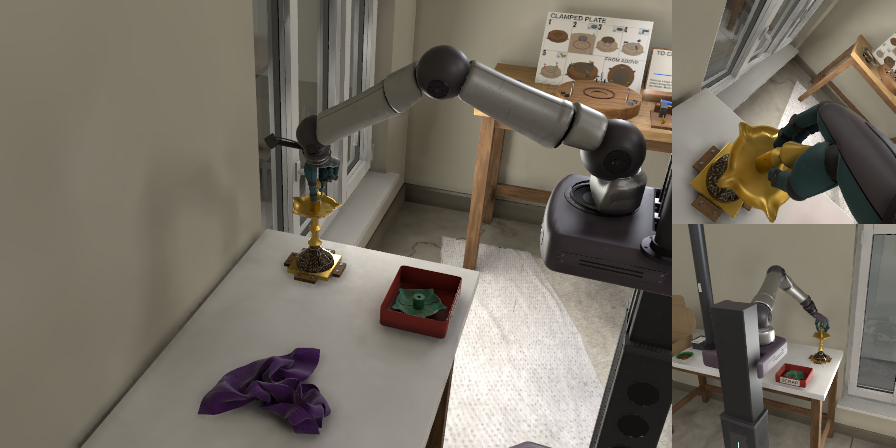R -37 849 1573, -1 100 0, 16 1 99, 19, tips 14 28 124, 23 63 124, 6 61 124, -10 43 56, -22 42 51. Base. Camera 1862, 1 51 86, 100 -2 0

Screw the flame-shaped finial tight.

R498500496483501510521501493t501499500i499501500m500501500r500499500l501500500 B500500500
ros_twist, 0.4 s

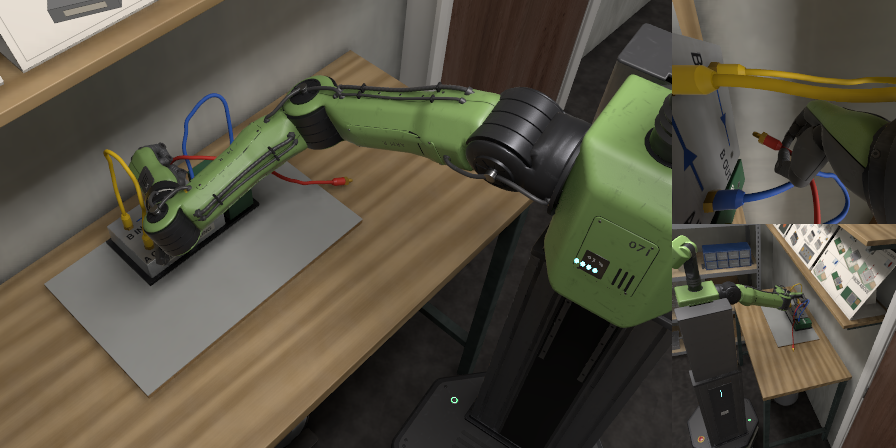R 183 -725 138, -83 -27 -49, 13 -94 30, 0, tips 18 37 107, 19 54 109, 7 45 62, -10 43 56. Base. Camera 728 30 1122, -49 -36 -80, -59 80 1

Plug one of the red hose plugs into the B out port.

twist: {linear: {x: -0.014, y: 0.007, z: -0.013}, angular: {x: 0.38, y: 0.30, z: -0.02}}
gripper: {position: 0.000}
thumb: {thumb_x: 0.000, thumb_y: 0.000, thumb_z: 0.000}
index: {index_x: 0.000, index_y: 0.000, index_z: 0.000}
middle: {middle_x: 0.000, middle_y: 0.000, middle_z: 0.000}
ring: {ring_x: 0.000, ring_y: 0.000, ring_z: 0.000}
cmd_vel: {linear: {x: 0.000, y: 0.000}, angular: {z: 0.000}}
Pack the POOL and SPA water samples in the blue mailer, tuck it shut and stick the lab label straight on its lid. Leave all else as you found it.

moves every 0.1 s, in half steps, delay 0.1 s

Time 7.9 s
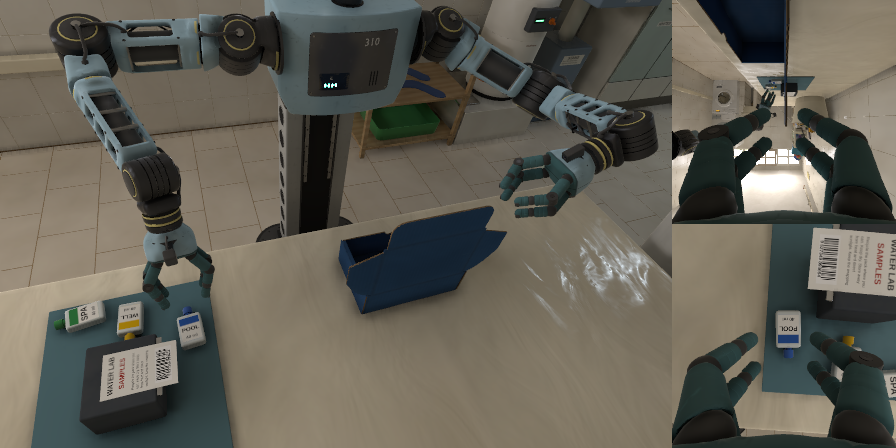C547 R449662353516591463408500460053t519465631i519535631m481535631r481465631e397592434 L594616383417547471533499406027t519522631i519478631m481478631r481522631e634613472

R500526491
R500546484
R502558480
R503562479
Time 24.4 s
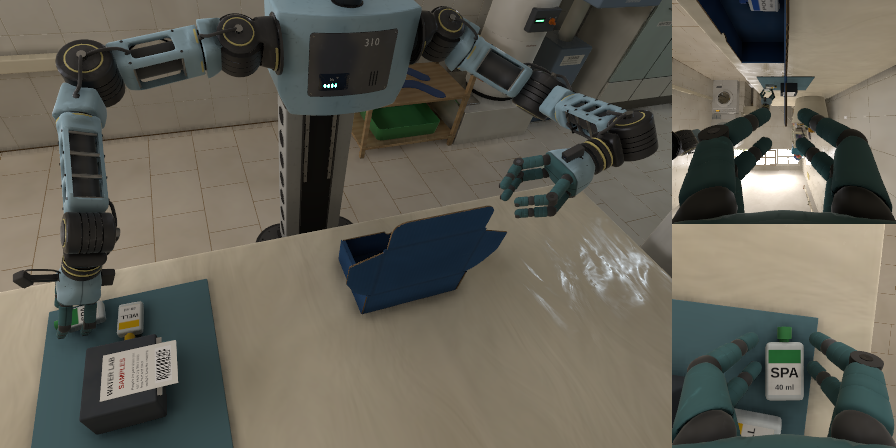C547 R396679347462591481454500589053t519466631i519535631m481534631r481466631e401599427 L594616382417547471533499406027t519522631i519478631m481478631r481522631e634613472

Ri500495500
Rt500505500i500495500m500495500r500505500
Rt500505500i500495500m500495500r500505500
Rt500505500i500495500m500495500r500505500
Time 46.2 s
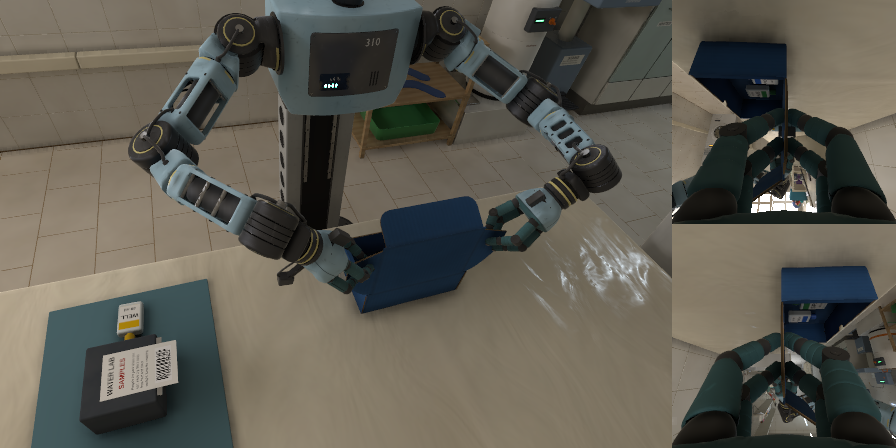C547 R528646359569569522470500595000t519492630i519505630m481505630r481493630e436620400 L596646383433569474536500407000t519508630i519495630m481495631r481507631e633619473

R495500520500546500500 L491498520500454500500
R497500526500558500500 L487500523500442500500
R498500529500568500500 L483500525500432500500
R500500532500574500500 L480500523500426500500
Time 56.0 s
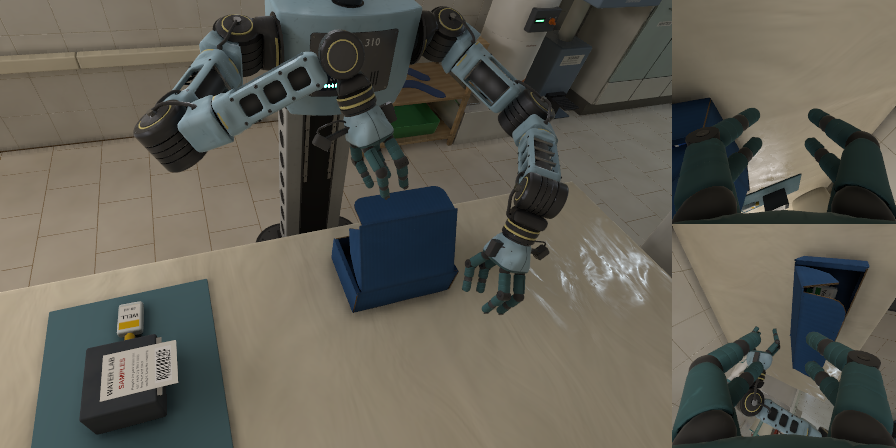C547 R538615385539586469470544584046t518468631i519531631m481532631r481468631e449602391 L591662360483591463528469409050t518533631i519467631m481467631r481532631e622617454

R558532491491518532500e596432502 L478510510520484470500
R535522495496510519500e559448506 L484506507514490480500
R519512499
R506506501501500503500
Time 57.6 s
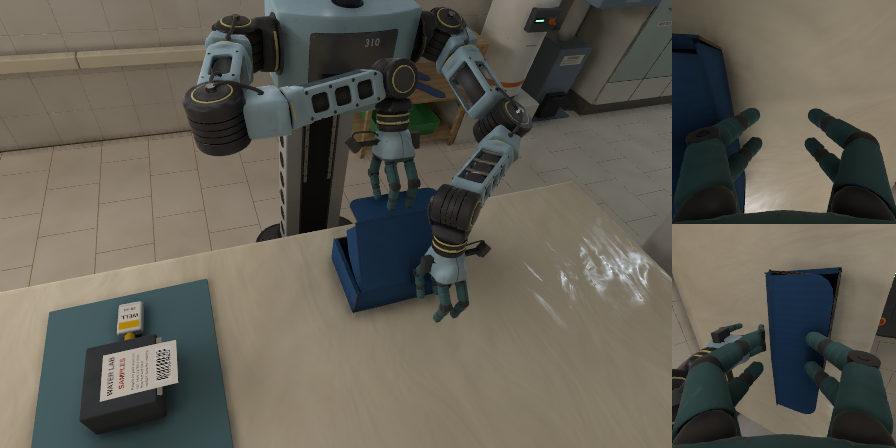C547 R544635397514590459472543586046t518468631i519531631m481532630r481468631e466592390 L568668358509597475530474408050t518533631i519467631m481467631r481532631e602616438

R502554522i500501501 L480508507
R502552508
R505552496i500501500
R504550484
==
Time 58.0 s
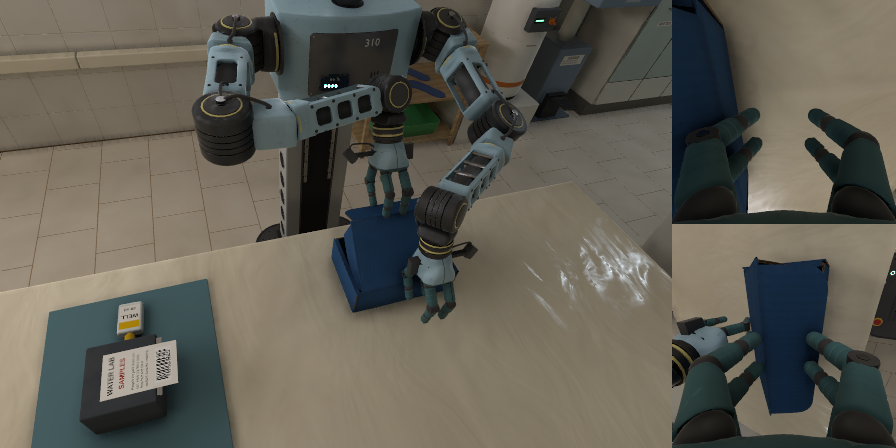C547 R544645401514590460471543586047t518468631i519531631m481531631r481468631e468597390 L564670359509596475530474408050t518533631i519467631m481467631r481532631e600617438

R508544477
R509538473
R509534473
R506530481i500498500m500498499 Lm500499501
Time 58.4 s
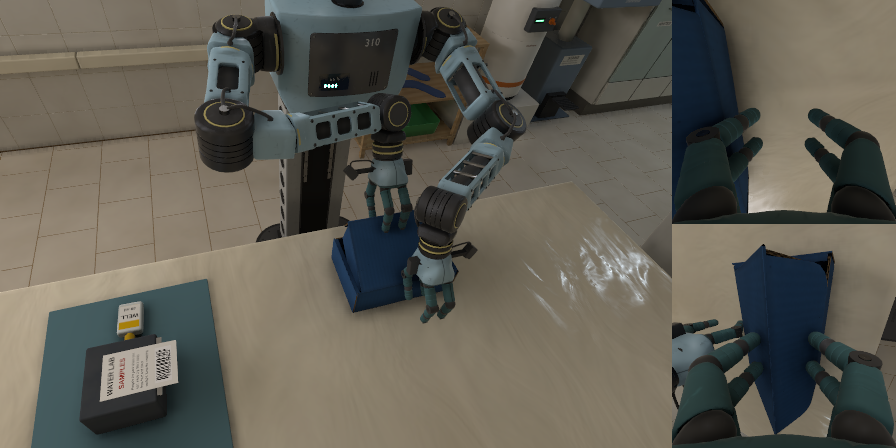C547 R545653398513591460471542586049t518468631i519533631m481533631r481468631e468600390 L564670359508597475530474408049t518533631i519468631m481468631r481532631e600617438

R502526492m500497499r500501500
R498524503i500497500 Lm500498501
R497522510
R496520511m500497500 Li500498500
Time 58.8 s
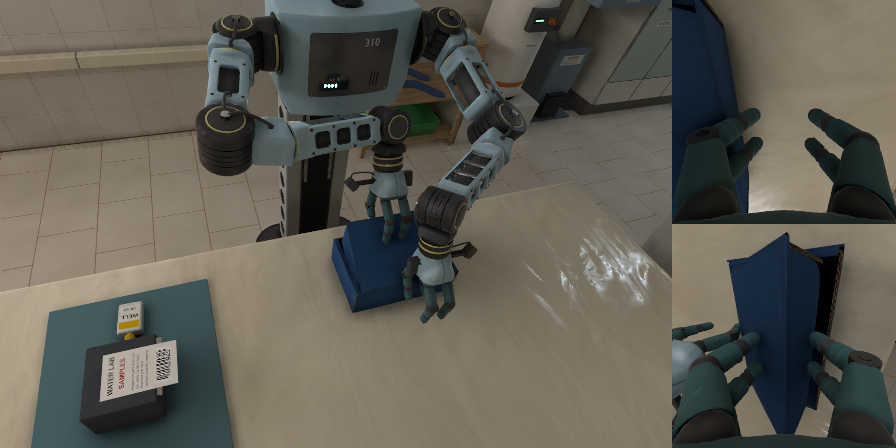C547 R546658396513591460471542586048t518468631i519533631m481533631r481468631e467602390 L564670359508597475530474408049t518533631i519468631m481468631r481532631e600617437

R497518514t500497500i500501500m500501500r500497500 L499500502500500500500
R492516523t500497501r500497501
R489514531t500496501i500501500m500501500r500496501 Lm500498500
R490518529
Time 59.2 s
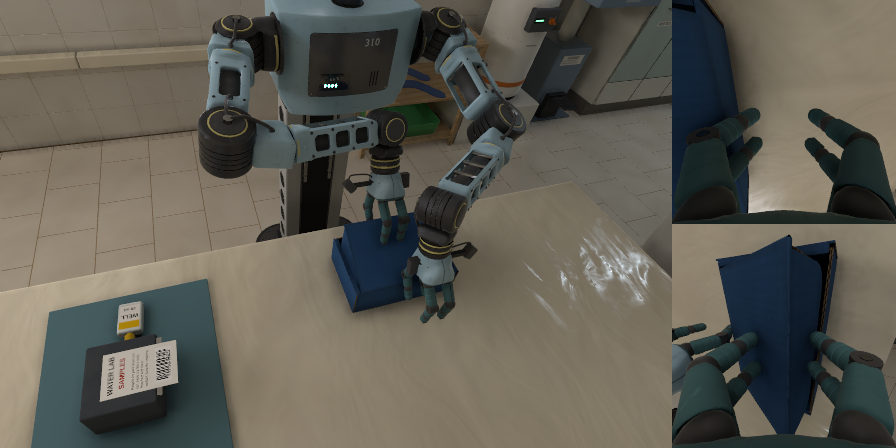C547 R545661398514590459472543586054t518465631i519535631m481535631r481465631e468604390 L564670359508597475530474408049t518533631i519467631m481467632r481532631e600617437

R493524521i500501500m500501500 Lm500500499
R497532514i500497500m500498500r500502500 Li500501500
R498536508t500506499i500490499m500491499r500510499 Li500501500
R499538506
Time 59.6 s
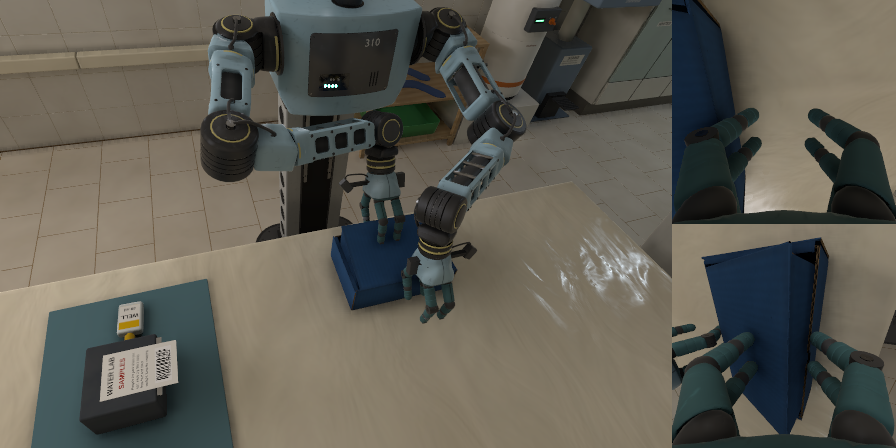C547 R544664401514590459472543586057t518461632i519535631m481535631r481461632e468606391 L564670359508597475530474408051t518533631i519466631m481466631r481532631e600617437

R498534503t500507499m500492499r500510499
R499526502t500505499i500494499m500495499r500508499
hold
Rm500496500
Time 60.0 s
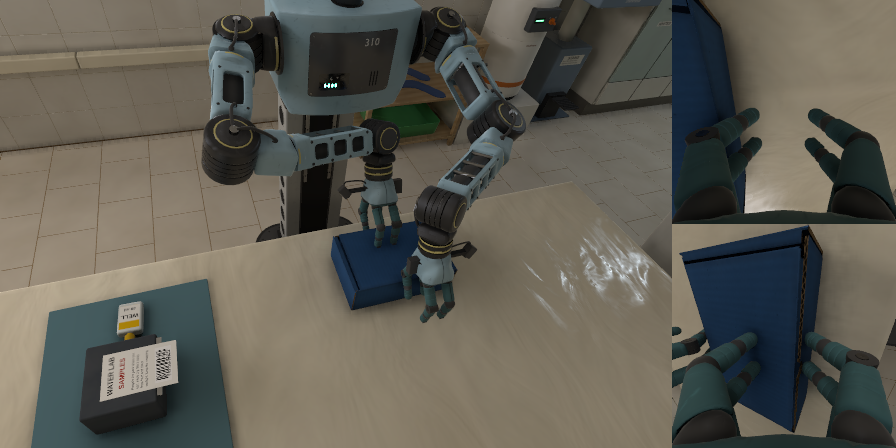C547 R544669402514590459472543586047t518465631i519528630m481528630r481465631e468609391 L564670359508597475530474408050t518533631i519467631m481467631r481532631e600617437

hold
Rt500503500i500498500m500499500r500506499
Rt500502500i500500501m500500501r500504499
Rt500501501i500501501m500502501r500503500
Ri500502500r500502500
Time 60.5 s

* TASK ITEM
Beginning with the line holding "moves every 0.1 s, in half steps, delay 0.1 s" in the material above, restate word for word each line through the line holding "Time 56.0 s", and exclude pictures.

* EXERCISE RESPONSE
moves every 0.1 s, in half steps, delay 0.1 s

Time 7.9 s
C547 R449662353516591463408500460053t519465631i519535631m481535631r481465631e397592434 L594616383417547471533499406027t519522631i519478631m481478631r481522631e634613472

R500526491
R500546484
R502558480
R503562479
Time 24.4 s
C547 R396679347462591481454500589053t519466631i519535631m481534631r481466631e401599427 L594616382417547471533499406027t519522631i519478631m481478631r481522631e634613472

Ri500495500
Rt500505500i500495500m500495500r500505500
Rt500505500i500495500m500495500r500505500
Rt500505500i500495500m500495500r500505500
Time 46.2 s
C547 R528646359569569522470500595000t519492630i519505630m481505630r481493630e436620400 L596646383433569474536500407000t519508630i519495630m481495631r481507631e633619473

R495500520500546500500 L491498520500454500500
R497500526500558500500 L487500523500442500500
R498500529500568500500 L483500525500432500500
R500500532500574500500 L480500523500426500500
Time 56.0 s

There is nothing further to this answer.